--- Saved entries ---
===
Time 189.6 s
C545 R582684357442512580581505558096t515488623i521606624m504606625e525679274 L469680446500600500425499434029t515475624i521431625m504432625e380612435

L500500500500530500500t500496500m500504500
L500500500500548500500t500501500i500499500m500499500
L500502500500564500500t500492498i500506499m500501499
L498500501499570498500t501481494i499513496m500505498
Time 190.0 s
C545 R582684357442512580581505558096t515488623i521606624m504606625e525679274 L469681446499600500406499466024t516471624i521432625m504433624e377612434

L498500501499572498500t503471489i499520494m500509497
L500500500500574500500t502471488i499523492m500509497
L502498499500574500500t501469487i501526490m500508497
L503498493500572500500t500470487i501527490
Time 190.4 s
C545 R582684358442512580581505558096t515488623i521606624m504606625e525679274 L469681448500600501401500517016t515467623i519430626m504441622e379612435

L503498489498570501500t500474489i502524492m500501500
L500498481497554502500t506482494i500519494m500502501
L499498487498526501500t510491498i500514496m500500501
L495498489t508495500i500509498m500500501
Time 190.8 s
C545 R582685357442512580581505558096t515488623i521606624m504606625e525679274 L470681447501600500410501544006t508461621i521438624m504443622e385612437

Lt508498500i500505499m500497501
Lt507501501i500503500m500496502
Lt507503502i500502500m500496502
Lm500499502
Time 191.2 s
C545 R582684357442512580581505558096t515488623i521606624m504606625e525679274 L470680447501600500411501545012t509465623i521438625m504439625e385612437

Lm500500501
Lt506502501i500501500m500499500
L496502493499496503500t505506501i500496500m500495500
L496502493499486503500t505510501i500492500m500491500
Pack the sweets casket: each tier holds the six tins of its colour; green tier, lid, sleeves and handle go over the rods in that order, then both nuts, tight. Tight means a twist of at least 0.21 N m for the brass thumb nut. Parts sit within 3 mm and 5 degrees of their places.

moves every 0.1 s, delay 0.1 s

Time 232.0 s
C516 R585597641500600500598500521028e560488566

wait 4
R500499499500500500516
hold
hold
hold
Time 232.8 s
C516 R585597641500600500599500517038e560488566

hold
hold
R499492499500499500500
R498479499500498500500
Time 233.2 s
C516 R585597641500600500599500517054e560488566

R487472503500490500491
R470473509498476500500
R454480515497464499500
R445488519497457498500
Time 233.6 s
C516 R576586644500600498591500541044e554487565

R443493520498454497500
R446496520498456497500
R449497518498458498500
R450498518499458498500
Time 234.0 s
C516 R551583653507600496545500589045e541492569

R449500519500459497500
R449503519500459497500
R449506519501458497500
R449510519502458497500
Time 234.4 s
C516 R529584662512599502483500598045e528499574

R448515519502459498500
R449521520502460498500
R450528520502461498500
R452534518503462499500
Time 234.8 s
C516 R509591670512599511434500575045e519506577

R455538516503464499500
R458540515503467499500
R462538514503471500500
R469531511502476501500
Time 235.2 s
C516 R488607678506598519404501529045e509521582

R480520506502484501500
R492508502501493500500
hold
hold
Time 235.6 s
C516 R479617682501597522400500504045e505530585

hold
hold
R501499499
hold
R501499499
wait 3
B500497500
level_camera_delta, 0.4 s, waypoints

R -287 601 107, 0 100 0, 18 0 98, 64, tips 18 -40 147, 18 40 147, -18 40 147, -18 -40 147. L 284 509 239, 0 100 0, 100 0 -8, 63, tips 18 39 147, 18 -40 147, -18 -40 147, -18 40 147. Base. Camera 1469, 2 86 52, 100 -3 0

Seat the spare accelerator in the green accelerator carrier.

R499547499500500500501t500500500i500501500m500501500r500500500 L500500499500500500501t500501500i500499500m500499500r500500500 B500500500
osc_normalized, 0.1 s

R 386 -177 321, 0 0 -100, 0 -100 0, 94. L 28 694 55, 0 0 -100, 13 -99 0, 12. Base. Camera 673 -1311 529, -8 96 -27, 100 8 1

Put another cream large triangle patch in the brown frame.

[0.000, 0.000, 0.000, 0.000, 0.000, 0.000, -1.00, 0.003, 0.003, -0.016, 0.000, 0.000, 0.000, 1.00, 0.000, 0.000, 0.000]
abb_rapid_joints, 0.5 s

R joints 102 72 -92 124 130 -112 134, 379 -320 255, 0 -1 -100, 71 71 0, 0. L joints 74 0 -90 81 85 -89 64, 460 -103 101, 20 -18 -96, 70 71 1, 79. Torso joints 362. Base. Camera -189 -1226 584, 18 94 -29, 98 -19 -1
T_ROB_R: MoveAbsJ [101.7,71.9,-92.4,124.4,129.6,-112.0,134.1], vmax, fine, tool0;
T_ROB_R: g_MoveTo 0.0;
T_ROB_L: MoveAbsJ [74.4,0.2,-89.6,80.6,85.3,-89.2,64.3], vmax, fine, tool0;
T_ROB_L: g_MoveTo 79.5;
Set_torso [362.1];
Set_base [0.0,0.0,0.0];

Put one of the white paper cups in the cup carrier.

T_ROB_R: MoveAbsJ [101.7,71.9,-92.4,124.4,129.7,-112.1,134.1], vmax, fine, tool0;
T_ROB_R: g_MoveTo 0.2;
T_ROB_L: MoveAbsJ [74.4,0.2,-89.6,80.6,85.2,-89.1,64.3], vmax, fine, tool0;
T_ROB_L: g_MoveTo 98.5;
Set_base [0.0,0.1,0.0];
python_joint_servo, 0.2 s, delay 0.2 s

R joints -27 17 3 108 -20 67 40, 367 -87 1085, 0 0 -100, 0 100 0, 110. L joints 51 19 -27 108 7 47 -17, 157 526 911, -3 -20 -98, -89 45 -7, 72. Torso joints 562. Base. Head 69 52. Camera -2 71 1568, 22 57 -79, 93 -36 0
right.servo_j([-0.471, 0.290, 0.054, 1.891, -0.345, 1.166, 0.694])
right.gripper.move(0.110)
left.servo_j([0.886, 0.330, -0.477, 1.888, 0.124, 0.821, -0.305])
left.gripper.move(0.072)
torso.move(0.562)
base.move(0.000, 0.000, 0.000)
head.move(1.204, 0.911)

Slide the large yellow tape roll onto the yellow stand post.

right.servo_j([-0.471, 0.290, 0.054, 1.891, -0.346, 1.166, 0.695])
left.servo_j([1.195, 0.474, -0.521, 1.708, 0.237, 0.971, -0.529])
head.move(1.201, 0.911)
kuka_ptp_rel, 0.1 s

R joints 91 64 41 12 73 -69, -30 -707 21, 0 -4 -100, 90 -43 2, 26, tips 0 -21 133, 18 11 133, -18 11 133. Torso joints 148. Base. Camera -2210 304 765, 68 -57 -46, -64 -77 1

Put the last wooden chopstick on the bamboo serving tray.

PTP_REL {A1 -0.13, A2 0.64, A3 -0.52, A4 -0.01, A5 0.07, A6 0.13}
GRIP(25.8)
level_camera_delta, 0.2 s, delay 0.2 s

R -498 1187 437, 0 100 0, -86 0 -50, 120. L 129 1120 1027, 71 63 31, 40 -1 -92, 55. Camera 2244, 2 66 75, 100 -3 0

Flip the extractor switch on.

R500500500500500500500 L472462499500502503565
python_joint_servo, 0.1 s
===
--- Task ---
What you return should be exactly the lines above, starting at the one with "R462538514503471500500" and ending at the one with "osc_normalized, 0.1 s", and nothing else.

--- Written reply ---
R462538514503471500500
R469531511502476501500
Time 235.2 s
C516 R488607678506598519404501529045e509521582

R480520506502484501500
R492508502501493500500
hold
hold
Time 235.6 s
C516 R479617682501597522400500504045e505530585

hold
hold
R501499499
hold
R501499499
wait 3
B500497500
level_camera_delta, 0.4 s, waypoints

R -287 601 107, 0 100 0, 18 0 98, 64, tips 18 -40 147, 18 40 147, -18 40 147, -18 -40 147. L 284 509 239, 0 100 0, 100 0 -8, 63, tips 18 39 147, 18 -40 147, -18 -40 147, -18 40 147. Base. Camera 1469, 2 86 52, 100 -3 0

Seat the spare accelerator in the green accelerator carrier.

R499547499500500500501t500500500i500501500m500501500r500500500 L500500499500500500501t500501500i500499500m500499500r500500500 B500500500
osc_normalized, 0.1 s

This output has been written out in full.